3)     Between line 164-165 author say that “The results further supported the same responses of TNF−α stimulated TNBC cells to TQ treatment” However in figure 2 differences between cells can be seen. In fact it is possible to say that in MB-235 TQ has a more pronounced effect.

4)     In figure 3B again although in this case in MDA-MB-468 cells after 10mM of TQ author do not have variations between replicates.

5)     Figure 4 is confusing the treatment must be included in the figure. It seems that TQ alone induces migration, please can explain this issue?

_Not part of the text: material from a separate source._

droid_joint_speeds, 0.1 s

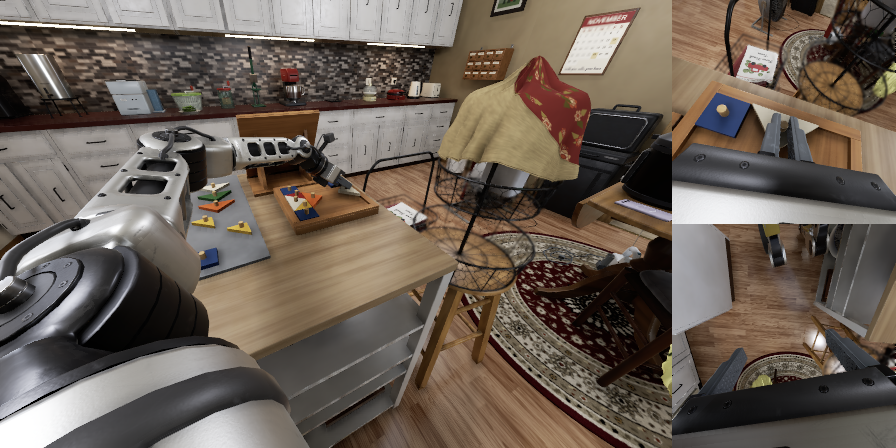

6)     Author analyzed cytotoxicity, and proliferation suing in both cases Alamar blue. I think that using FACS it is possible obtain more information because it is possible known what is the mechanism of cytotoxicity (apoptosis...) or only cell cycle stop.

Author Response

Reviewer 3

• In line 138 author states that the variations in TQ's reaction between cells may be due to several molecular processes. What processes are referred to?
• Response: Corrected as "These effects' variability may indicate the different anti-TNBC mechanisms of TQ in these two genetically distinct cell lines," included on page 4, lines 144-140.
• In figure 2 is very curious that in MDA-MB-231 author do not have variation between replicates since 20 mM of TQ.
• Response: Corrected as suggested as "Compared to MDA-MB-468 cells, the antiproliferative effect of TQ on MDA-MB-231 cells exhibits a similar response pattern starting at 20 µM regardless of exposure time or concentration "included on page 4, lines 140-141.
• Between line 164-165 author say that "The results further supported the same responses of TNF−α stimulated TNBC cells to TQ treatment" However, in Figure 2, differences between cells can be seen. In fact, it is possible to say that in MB-235, TQ has a more pronounced effect.
• Response: Corrected as suggested, included on page 4, lines 166-166, as the findings further confirmed that TNF−α triggered TNBC cells respond similarly to TQ treatment. TNF−α stimulated MDA-MB-231 TNBC cells responding to TQ less sensitively against clonogenicity than TNF−α stimulated MDA-MB-468 TNBC cells".
• In Figure 3B, again, although in this case in MDA-MB-468 cells after 10mM of TQ author does not have variations between replicates.
• Response: Modified as suggested, included on pages 4 and 5, lines 163-169 as" In contrast, in TNF−α stimulated MDA−MB−468 TNBC cells at 5 µM of TQ, the colony formation was reduced by 80%, and at 10 µM and onwards, irrespective of time exposure and concentration, the colony formation is reduced by more than 90% (p<0.0001) (Figure 3B). The findings further confirmed that TNF−α triggered TNBC cells respond similarly to TQ treatment, with MDA-MB-231 TNBC cells responding to TQ less sensitively against clonogenicity than MDA-MB-468 TNBC cells".
• Figure 4 is confusing; the treatment must be included in the figure. TQ alone induces migration. Please can you explain this issue?
• Response: Figure 4 is Corrected as suggested. The treatment conditions were included in each image, and the image sequence was modified as that of the corresponding bar graphs shown on page 6.
• The author analyzed cytotoxicity and proliferation suing in both cases Alamar blue. I think that by using FACS, it is possible to obtain more information because it is possible to know what the mechanism of cytotoxicity is (apoptosis...) or if only the cell cycle
• Response: Even though, as the reviewer pointed out, FACS may be used to measure the same measurement parameters. We decided to test both cell lines' clonogenicity as well as cell viability and proliferation using Alamar Blue.

Author Response File: Author Response.docx

Round 2

Reviewer 2 Report

Authors addressed all the comments and improved the manuscript.